Alexei Navalny and the Russian protests, explained

This appeared in The Millennial Source

Navalny’s arrest has sparked nationwide riots across the country and a scandal over allegations that Russian President Vladimir Putin has a secret US$1.3 billion compound on the Black Sea.

Russian opposition leader Alexei Navalny was arrested on January 17 shortly after his plane touched down in Russia. Navalny had spent the last several months in Germany recovering from a near fatal poisoning.

Navalny’s arrest has sparked nationwide riots across the country and a scandal over allegations that Russian President Vladimir Putin has a secret US$1.3 billion compound on the Black Sea.

Who is Alexei Navalny?

Navalny is the leader of the Russia of the Future party, an anti-corruption party that has led the charge against Putin’s United Russia Party. Navalny and his team are also famous for releasing video reports on YouTube and elsewhere detailing the mass corruption of Russia’s public officials.

Last August, Navalny was flown to Germany where he was hospitalized for what doctors determined to be nerve agent poisoning. Russia is notorious for its political poisonings, which have resulted in the illnesses and deaths of several Putin critics.

Putin has denied any involvement in the poisoning of Navalny.

On January 17, Navalny returned to Russia where he was immediately arrested over allegations that he had violated his probation stemming from a 2014 money laundering conviction that Navalny rejects as politically motivated. Navalny allegedly violated his probation by not registering with Russian authorities while he was in Germany, a claim his defense lawyers call unreasonable as Navalny was in the hospital at the time and unable to do so.

Immediately after his arrest, Navalny’s team released a video report on YouTube that revealed the existence of a US$1.3 billion compound allegedly built for Putin. The video, which has gotten over 100 million views, revealed a massive resort, featuring everything from expensive Italian furniture to lavish toilet brushes.

Putin has denied the allegations that the mansion was built for him.

United States Secretary of State Antony Blinken said that the US has “deep concern for Mr. Navalny’s safety and security,” during his first press briefing as secretary of state. “The larger point is that his voice is the voice of many, many, many Russians and it should be heard, not muzzled.”

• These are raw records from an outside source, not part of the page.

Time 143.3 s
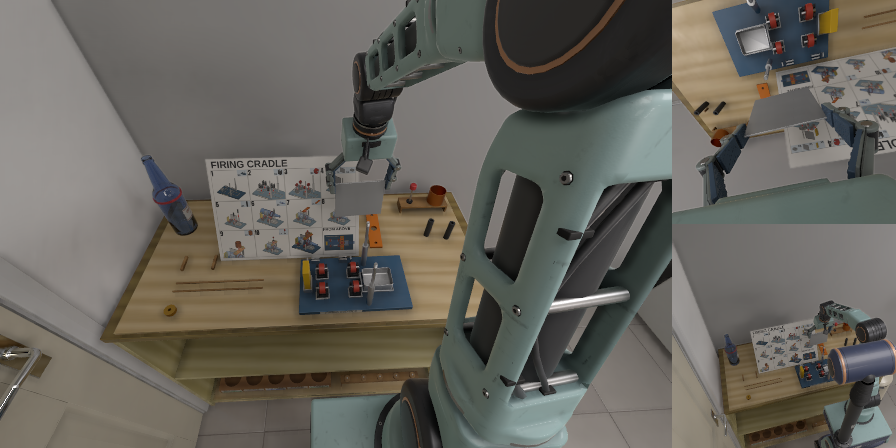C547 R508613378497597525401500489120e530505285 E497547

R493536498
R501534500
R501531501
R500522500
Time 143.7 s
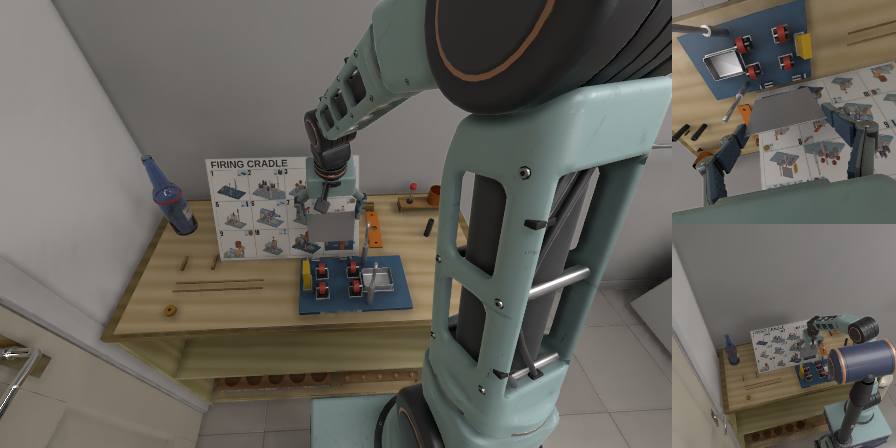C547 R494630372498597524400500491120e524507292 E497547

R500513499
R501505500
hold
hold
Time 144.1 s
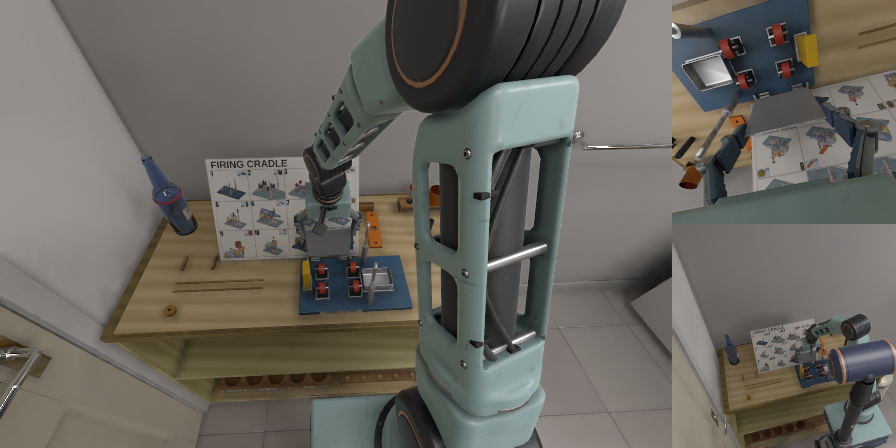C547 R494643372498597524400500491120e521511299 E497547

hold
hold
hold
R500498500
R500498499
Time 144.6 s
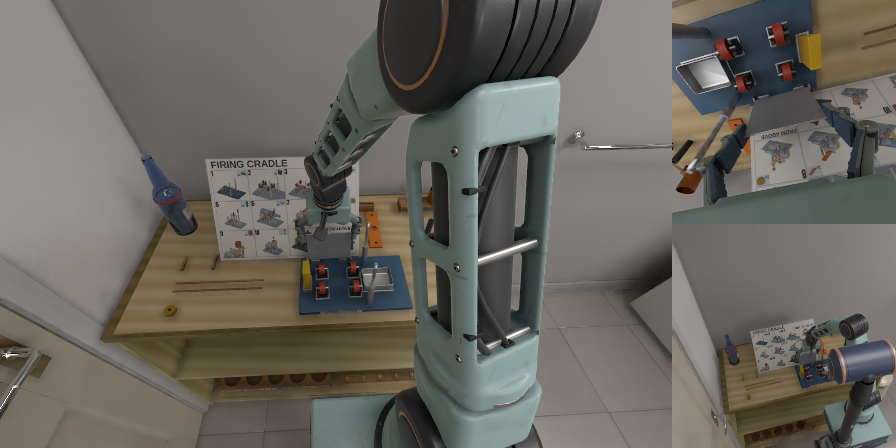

In comments from his jail cell, Navalny called his jailing a mockery of justice, saying, “it was demonstrative lawlessness intended to scare me and all others.”

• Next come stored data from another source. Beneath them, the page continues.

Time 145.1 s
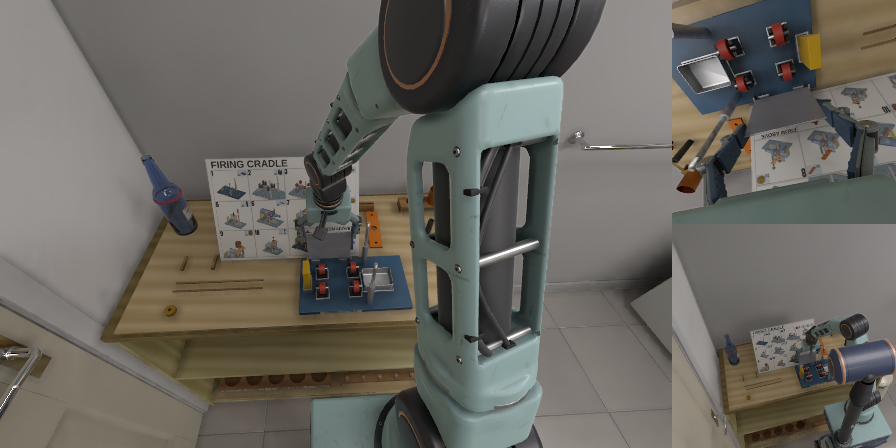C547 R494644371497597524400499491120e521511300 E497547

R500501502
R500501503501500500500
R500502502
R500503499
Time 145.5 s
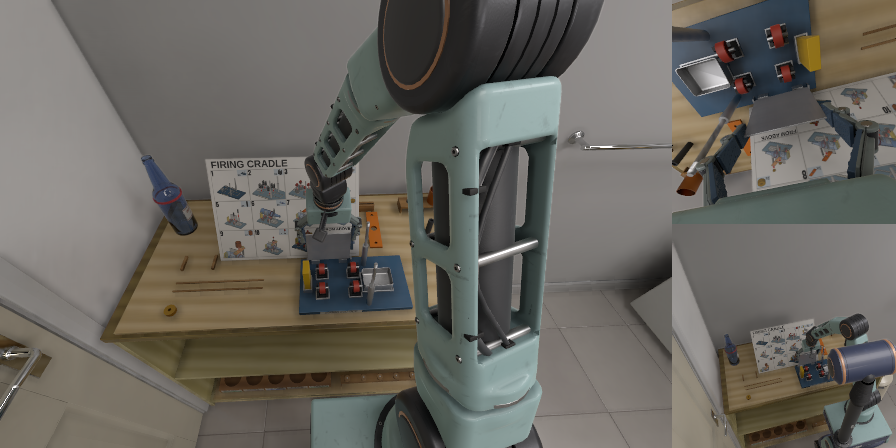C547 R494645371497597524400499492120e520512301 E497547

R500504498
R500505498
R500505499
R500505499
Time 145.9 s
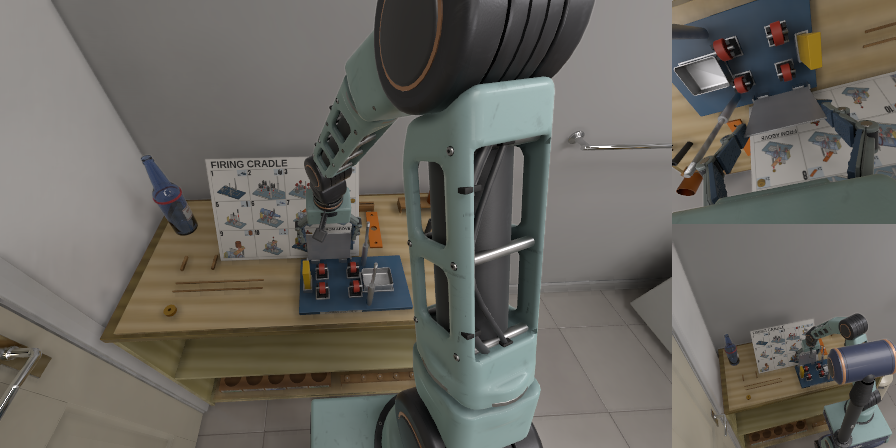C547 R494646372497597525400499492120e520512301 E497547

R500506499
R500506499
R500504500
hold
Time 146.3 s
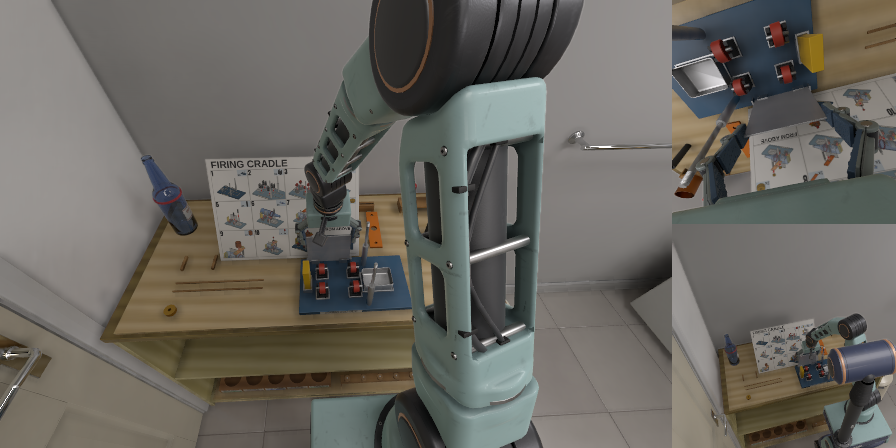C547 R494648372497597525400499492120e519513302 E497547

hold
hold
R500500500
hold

“You won’t succeed in scaring tens of millions of people who have been robbed by that government,” Navaly added. “Yes, you have the power now to put me in handcuffs, but it’s not going to last forever.”

The protests

On January 24, tens of thousands of Russians flooded onto the streets in more than 100 cities to protest Navalny’s arrest and demand his release in what has been the most widespread show of anger toward the Kremlin in years.

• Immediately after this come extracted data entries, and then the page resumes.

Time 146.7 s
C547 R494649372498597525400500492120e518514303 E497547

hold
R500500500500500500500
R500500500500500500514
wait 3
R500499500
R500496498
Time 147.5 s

“The scale of it was definitely different,” said Maria Pevchikh, an investigator on Navalny’s team, in a BBC interview. “We haven’t seen anything like that really ever, probably, because we’re talking about these so-called unauthorized and sanctioned processes. So the state has not authorized those people to go into the streets, so those people are risking … everything, they’re being arrested, being beaten up and they still went.”

Over 4,000 Russian citizens were arrested during the protests, according to OVD-Info, a human rights group monitoring political arrests. That number is the highest during the Putin era so far and there are an additional 20 criminal investigations ongoing related to the protests. Human rights activists also said there were instances of violence and forms of aggressive dispersion used.

On January 27, Moscow police raided a number of buildings connected to Navalny, including the offices of associates and other opposition leaders, as well as Navalny’s apartment. Five people have been detained, including Navalny’s brother, Oleg.

Many other allies of Navalny and the Russia of the Future party have also been detained or fined due to activities related to the protests.

In some cities, these protests took place in minus 50 degree Celsius weather, highlighting the intensity of the demonstrations.

The Russian government has responded to the protests by accusing Navalny and his team of encouraging minors to take to the streets, an allegation that Navalny’s team has denied.

Further protests have continued to take place, with the only reduction in numbers coming from those missing because they were arrested following the earlier protests.

“The endgame here is to remove Vladimir Putin from power,” said Pevchikh, adding that while “we appreciate all sorts of support that has been coming in,” Russian protesters were “fully aware that we need to solve our internal Russian problems ourselves.”